Also a very difficult weapon to try to fit into a single photo.

In addition to pieces and videos focused on the New Theatrical Edition production, there is also a large part of the exhibit dedicated to historical Japanese swords and their progression from the Heian Period on. Furthermore, in collaboration with the iron working tradition still alive in Unnan (just south of Matsue), the museum is putting on a few day-trip tours of blade-themed exhibits at both museums and some experience making paper knives in Tatara style. Sounds like there will be a temporary exhibit about this in Matsue following the Eva exhibit.

The humble origins a Tatara style sword

The exhibit will have some other fun stuff for the Eva fans. A rental audio guide to the exhibit provided in Misato’s voice, photo opps, an Eva goods store, and some Kaiyodo Revoltech figures in diaramas for fun. Even though Eva doesn’t make it into my list of favorite anime, I was highly amused by a lot of the items they had for sale, especially the more subtle ones like shoes based on Unit 01 and other character designs. Funny how all of sudden I felt I wanted a metal bucket because it said NERV on it (I resisted, though). I might be going back for a bilingual text about Japanese swords, though.

Can you spot Gendo?

Shoes!? Buckets!? First-aid kits!? Angel tofu molds!? …Hello Kitty???

I got a chance to speak with Sofu Kinoshita, an engraver who worked on seven of the featured Evangelion-inspired blades. At first I didn’t know how he was involved until I said how impressive the Natayagani is, and he replied, “Thanks. That was really hard to pull off.” (The videos of the making of Natayanagi and the Lance of Longinus show part of the process–well worth a watch!). As much as I try to be more of a nerd–I mean, try to be more knowledgable about Japanese swords and their classifications and parts, I told him I was embarrassed to know so little but that I find them impressive anyway. He responded, “You don’t have to know that much about Japanese swords to appreciate their beauty. They are weapons, but they are created as art.”

Bilingual explanation of the sword-making process posted at the exhibit.

Photos of the process of making the Lance of Longinus

He elaborated more eloquently on that, but I’d hate to put misremembered words in his mouth here. Both he and Mr. Sadanao expressed their hope that they can get more children, women, elderly people, and people from all around the world interested in the art of Japanese swords by presenting them in this fashion, as many usual exhibits are only visited by grown men.
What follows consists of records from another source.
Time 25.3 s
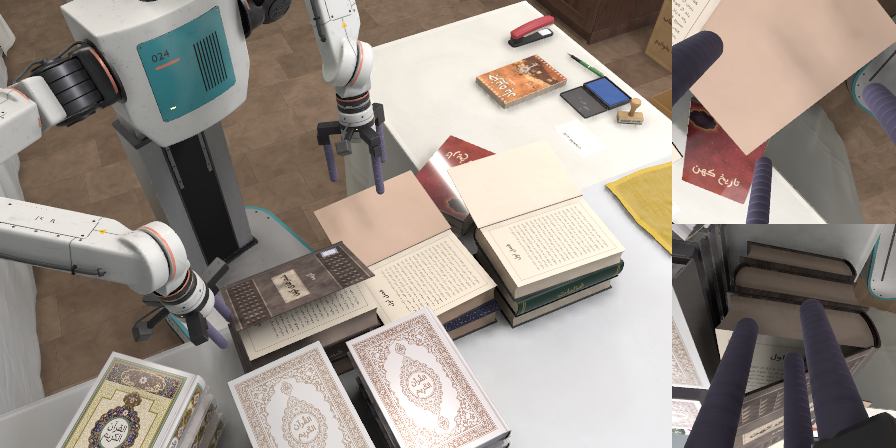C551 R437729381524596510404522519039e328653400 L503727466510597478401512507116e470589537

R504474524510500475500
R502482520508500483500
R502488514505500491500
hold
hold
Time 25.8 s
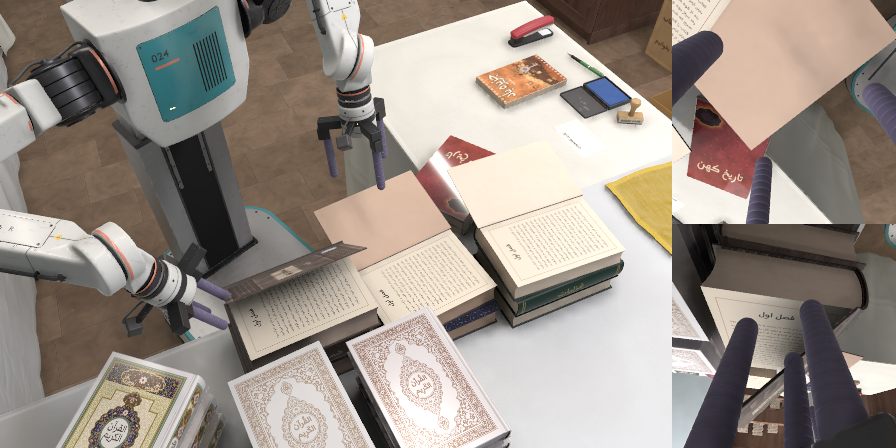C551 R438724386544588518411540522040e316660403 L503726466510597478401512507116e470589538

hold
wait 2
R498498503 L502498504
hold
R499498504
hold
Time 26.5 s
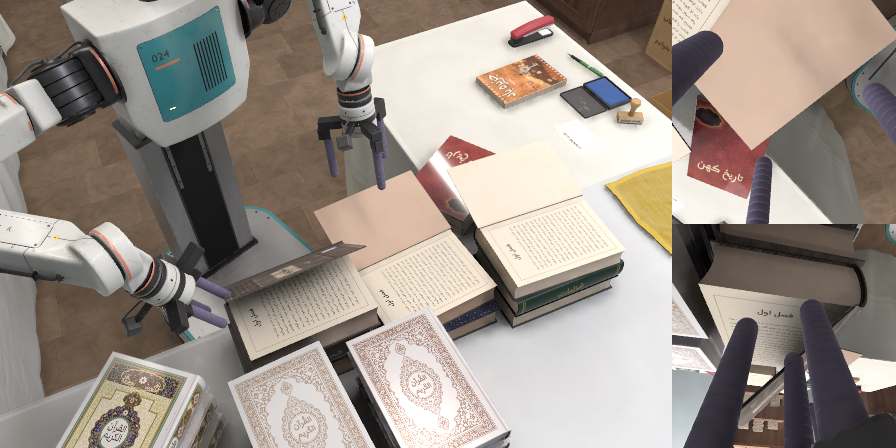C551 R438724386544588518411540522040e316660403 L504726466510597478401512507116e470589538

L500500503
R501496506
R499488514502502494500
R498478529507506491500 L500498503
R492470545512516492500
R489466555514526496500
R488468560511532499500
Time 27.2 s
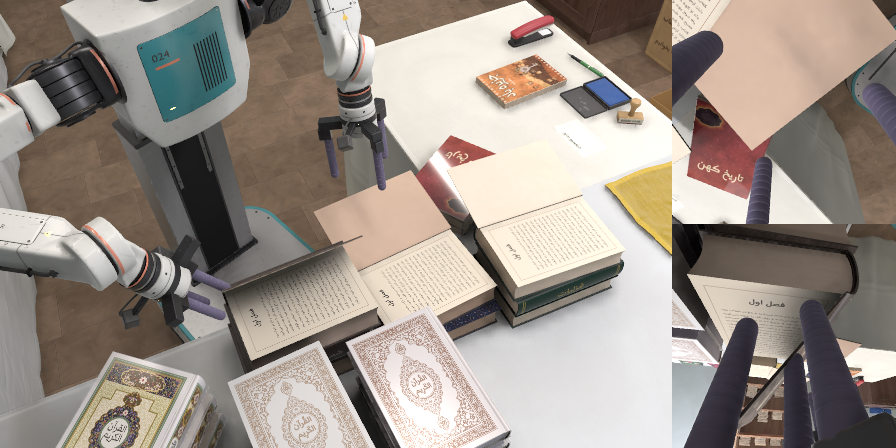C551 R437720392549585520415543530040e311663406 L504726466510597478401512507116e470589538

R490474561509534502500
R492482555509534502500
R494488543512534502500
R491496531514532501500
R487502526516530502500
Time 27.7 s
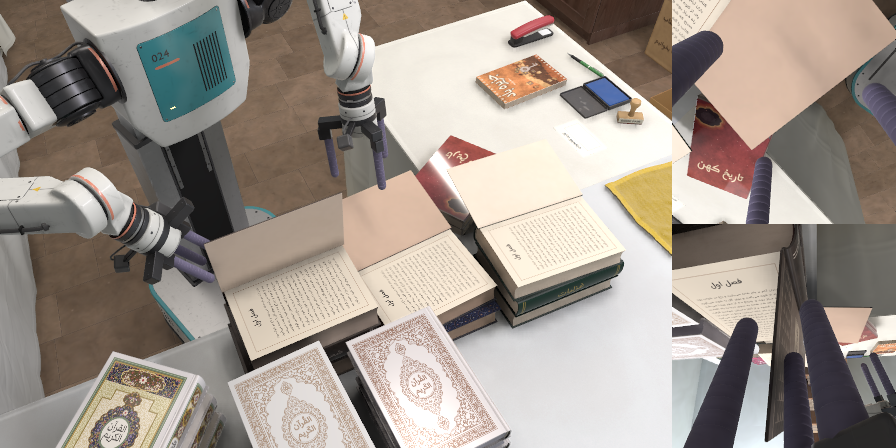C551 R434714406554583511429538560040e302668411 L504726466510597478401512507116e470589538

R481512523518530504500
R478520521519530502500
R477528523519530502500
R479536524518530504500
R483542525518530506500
Mr. Kinoshita appreciated this chance to work on so many pieces in collaboration with the Evangelion franchise, but he was rather unfamiliar with the work before Kadokawa (which owns Eva) approached the All Japan Swordsmith Association with the idea. His comments mirrored those of many other people involved. “I watched it all right away. Erm… I had trouble understanding the story. But it was still a great project I’m really excited to be a part of!”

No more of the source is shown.